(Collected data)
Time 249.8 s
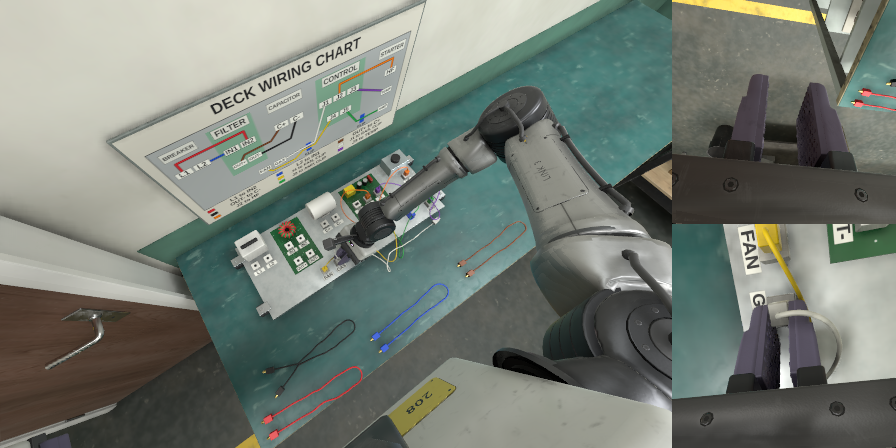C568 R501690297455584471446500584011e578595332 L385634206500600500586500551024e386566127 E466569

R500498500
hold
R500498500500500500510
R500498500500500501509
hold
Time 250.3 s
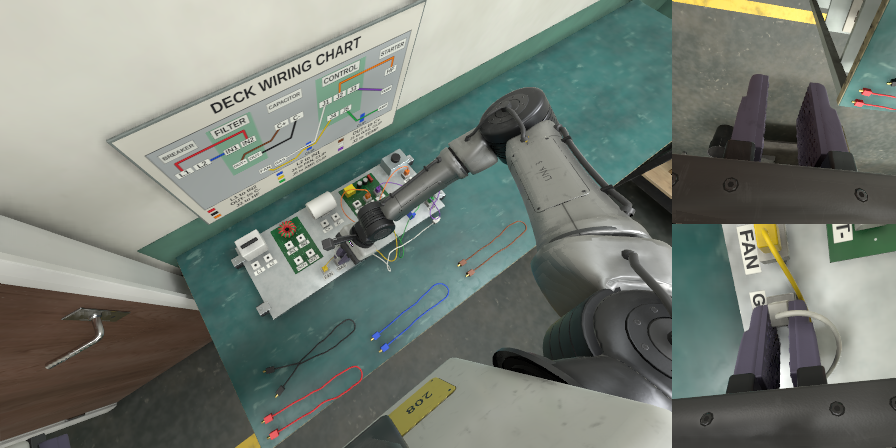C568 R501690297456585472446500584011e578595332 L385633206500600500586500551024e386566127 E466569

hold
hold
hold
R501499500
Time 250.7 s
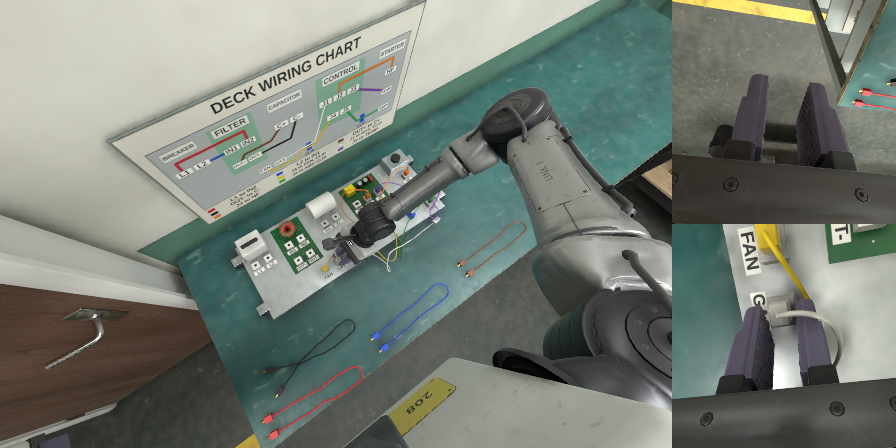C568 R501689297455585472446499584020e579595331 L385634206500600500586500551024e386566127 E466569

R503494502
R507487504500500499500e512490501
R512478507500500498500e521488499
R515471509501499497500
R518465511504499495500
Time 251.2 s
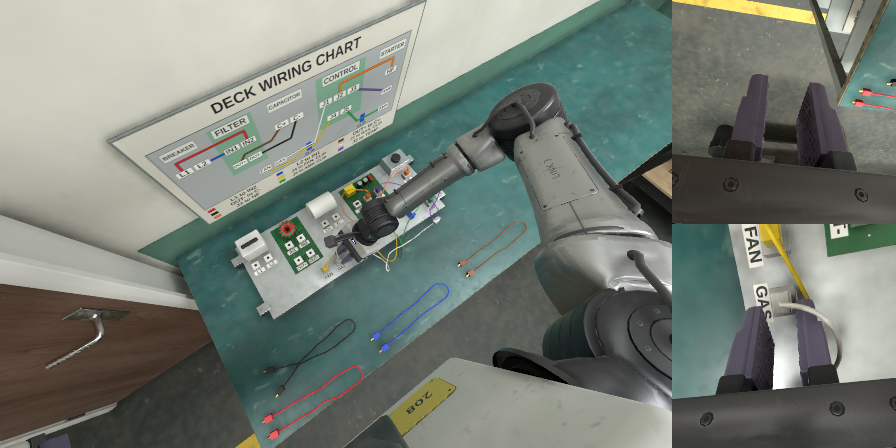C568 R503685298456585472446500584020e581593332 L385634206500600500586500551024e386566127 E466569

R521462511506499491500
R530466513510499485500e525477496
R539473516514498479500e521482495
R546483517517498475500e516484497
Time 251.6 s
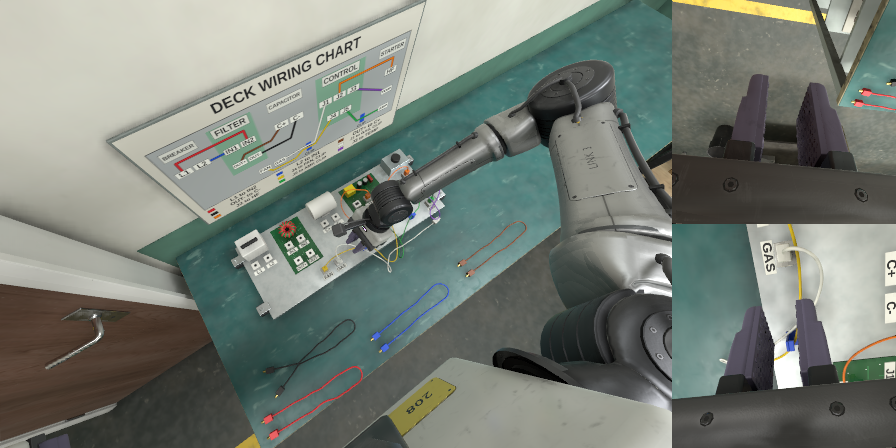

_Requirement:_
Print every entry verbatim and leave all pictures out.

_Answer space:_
Time 249.8 s
C568 R501690297455584471446500584011e578595332 L385634206500600500586500551024e386566127 E466569

R500498500
hold
R500498500500500500510
R500498500500500501509
hold
Time 250.3 s
C568 R501690297456585472446500584011e578595332 L385633206500600500586500551024e386566127 E466569

hold
hold
hold
R501499500
Time 250.7 s
C568 R501689297455585472446499584020e579595331 L385634206500600500586500551024e386566127 E466569

R503494502
R507487504500500499500e512490501
R512478507500500498500e521488499
R515471509501499497500
R518465511504499495500
Time 251.2 s
C568 R503685298456585472446500584020e581593332 L385634206500600500586500551024e386566127 E466569

R521462511506499491500
R530466513510499485500e525477496
R539473516514498479500e521482495
R546483517517498475500e516484497
Time 251.6 s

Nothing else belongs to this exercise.